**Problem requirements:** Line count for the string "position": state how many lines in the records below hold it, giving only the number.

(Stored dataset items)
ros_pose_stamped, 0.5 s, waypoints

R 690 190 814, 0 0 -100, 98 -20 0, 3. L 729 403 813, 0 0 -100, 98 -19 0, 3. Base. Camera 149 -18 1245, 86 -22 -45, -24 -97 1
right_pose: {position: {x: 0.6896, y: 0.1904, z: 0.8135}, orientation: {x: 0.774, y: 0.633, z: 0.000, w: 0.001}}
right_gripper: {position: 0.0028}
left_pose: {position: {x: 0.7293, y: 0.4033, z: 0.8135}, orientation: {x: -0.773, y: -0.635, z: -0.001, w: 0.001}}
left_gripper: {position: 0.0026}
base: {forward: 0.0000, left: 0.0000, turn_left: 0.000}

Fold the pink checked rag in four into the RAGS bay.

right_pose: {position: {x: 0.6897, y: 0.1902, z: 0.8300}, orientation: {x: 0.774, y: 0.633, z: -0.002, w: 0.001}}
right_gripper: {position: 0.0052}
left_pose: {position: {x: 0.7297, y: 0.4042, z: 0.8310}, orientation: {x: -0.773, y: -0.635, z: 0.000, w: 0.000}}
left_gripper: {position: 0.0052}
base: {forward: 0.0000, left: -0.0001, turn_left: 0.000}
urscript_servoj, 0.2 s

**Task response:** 8